Running a pipeline applies a Spec to a set of documents. Each document is enqueued as its own job and processed in parallel; within a document the phases run in strict sequence. The run is observable while it executes: the progress endpoint reports per-phase counts (pending, running, completed, errors), so you can watch transfer drain into extraction, extraction into resolution, and so on. Results appear progressively, the same way they do for a Job.

A document that clears every phase finishes as complete. A document with fields still blocked at a validation gate, held for declarative review, or waiting on a dependency finishes as partial: its clean fields are done, and the flagged fields wait in the review queue. This is by design. The pipeline never silently ships a value that failed a gate; it holds that cell and surfaces it for a human decision while the rest of the document proceeds.

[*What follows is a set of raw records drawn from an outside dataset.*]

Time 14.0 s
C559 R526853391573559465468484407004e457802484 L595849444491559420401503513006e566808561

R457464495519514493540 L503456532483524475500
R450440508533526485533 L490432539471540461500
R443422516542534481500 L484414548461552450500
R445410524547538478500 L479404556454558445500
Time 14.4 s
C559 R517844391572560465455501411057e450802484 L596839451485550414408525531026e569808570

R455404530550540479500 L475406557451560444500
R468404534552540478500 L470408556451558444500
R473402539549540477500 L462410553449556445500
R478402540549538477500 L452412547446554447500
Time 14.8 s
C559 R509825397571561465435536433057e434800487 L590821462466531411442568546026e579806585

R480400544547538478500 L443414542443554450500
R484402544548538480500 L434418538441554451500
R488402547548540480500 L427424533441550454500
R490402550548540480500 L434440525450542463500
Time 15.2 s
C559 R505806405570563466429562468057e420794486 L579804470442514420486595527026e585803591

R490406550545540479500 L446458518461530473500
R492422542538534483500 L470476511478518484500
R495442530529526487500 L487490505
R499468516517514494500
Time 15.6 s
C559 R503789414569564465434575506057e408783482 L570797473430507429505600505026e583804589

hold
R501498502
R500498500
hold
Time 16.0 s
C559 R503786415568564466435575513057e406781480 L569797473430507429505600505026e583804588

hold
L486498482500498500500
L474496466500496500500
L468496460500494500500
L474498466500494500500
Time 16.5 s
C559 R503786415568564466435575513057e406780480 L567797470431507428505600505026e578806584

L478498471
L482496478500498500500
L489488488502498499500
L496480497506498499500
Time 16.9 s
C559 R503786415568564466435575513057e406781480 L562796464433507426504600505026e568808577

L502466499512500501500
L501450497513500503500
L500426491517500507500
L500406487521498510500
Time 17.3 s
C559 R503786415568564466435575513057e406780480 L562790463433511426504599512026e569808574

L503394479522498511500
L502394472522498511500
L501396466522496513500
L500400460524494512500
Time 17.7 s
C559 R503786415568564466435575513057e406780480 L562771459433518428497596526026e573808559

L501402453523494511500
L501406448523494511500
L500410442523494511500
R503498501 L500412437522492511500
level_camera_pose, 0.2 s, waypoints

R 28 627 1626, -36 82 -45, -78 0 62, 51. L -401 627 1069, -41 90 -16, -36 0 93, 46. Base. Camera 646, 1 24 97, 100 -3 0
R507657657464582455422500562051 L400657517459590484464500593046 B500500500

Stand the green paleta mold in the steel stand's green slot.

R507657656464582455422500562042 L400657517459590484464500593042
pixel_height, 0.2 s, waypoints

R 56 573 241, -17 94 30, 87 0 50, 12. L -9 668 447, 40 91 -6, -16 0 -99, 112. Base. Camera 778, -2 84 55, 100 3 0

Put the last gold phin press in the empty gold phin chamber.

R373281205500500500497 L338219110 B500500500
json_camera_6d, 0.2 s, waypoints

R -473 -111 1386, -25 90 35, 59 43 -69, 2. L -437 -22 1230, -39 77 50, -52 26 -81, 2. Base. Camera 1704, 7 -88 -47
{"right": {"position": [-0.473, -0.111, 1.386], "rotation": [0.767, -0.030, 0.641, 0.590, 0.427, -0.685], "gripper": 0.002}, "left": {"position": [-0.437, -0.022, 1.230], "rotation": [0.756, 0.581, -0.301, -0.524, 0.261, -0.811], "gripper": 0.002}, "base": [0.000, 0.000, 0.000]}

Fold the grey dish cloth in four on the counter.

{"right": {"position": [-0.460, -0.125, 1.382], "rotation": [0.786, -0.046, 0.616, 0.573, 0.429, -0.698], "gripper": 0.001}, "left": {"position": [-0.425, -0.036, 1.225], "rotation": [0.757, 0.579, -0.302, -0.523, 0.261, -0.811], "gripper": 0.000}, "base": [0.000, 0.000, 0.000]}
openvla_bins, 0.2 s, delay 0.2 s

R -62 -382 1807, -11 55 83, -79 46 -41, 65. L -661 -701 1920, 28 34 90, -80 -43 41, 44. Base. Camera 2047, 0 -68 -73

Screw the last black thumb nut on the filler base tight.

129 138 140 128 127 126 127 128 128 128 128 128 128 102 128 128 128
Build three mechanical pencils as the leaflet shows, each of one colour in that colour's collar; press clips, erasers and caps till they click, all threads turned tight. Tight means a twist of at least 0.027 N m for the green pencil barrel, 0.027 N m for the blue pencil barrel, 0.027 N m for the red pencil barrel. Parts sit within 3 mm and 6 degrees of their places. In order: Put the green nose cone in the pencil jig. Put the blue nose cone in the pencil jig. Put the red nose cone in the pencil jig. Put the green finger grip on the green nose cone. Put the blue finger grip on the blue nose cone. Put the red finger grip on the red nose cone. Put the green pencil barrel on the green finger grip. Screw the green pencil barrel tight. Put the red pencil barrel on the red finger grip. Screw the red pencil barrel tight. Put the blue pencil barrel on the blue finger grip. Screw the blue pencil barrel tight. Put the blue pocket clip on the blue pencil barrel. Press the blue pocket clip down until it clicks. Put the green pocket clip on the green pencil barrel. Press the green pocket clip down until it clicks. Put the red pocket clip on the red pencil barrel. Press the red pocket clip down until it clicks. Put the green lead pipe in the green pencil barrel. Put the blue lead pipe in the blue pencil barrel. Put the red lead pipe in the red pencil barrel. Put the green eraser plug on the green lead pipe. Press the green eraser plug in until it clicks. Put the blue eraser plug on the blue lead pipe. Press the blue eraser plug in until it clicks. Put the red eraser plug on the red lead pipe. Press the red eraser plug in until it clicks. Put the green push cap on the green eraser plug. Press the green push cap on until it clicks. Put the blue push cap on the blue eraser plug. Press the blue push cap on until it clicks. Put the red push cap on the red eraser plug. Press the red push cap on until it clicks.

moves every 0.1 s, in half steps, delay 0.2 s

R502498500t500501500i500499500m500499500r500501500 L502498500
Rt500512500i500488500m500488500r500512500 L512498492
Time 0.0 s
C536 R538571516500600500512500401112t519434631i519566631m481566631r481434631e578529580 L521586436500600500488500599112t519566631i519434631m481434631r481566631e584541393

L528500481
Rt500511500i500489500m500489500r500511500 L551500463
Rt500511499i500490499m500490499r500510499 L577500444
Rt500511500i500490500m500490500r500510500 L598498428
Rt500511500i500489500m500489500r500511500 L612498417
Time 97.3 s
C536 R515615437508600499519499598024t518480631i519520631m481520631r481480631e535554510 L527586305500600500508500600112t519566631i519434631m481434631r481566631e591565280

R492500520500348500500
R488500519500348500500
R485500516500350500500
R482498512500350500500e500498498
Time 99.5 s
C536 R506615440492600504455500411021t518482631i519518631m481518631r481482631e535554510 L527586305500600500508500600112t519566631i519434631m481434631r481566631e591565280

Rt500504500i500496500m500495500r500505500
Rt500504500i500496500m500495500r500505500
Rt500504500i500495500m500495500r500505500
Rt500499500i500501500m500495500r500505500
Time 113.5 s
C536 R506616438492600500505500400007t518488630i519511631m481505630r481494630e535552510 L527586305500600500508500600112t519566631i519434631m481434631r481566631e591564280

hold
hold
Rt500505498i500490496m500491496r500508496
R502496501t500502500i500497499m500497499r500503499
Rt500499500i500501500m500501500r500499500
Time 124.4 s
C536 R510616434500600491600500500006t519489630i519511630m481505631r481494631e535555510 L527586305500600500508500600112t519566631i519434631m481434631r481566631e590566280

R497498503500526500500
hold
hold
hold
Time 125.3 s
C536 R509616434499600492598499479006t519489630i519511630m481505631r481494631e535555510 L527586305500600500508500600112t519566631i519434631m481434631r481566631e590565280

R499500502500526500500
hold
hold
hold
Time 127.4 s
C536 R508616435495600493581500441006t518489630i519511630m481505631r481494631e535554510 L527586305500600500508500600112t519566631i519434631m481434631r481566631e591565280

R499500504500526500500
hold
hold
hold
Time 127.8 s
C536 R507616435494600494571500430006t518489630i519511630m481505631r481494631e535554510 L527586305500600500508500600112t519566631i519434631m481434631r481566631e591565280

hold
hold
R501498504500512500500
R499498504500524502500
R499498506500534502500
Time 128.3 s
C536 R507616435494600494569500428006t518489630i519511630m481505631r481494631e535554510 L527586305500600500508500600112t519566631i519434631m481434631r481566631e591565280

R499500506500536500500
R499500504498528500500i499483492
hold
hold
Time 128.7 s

Once a pipeline is finished you can turn it into a data product: an assembled, deliverable dataset that reads the latest canonical value per cell. The data product owns its own review surface, so creating one replays the pipeline gates over the stored verdicts to reconstruct the review queue, and held cells surface with status only until a reviewer resolves them. From there the product flows into delivery the same as any other.

Polling progress

Poll the progress endpoint to track a run. It derives its phase rows from the Spec rail, so the phases you see match what you composed, and it returns an errors array with per-document messages for anything that failed.

Check pipeline progress
curl https://api.talonic.com/v1/pipelines/pl_x8k2m9/progress \
  -H "Authorization: Bearer $TALONIC_API_KEY"
Response
{
  "pipelineId": "pl_x8k2m9",
  "status": "active",
  "totalDocuments": 2,
  "completedDocuments": 1,
  "errorDocuments": 0,
  "phases": [
    { "phaseId": "transfer", "name": "Field Registry", "type": "transfer",
      "completed": 2, "running": 0, "pending": 0, "errors": 0 },
    { "phaseId": "extraction", "name": "Extraction", "type": "extraction",
      "completed": 1, "running": 1, "pending": 0, "errors": 0 }
  ],
  "errors": []
}

Re-run and data product

A finished pipeline can be re-run from a phase onward without redoing the work before it: pass the phase type to start from, and earlier phases reuse their stored cells. When the output looks right, create a data product from the run to make it deliverable.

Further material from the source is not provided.